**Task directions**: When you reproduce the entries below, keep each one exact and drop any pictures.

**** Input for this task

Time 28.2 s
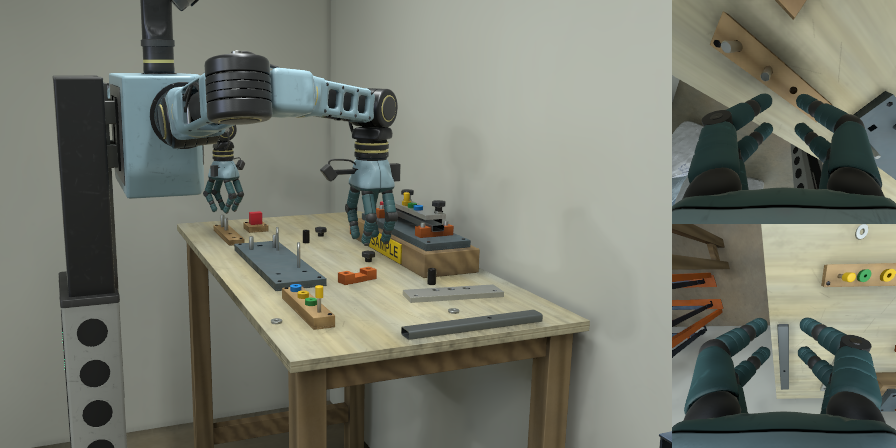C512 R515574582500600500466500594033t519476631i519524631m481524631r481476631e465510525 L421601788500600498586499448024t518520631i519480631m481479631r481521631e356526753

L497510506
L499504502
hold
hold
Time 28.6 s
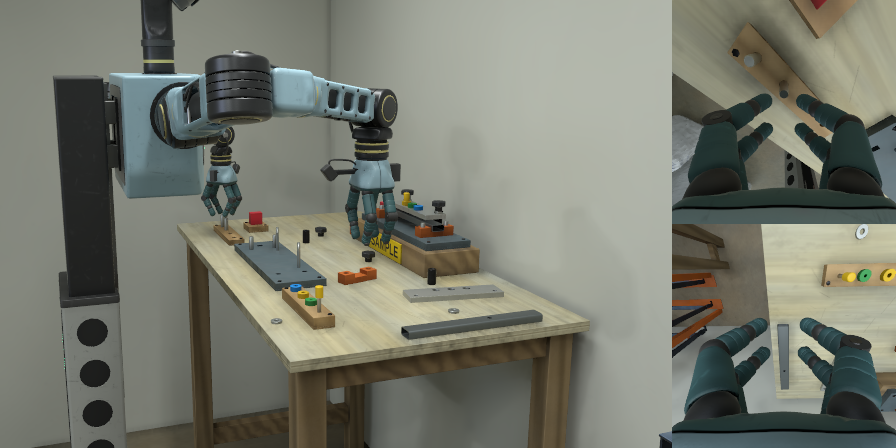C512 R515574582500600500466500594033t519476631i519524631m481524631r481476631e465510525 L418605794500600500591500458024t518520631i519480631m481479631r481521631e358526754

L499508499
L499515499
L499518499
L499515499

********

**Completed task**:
Time 28.2 s
C512 R515574582500600500466500594033t519476631i519524631m481524631r481476631e465510525 L421601788500600498586499448024t518520631i519480631m481479631r481521631e356526753

L497510506
L499504502
hold
hold
Time 28.6 s
C512 R515574582500600500466500594033t519476631i519524631m481524631r481476631e465510525 L418605794500600500591500458024t518520631i519480631m481479631r481521631e358526754

L499508499
L499515499
L499518499
L499515499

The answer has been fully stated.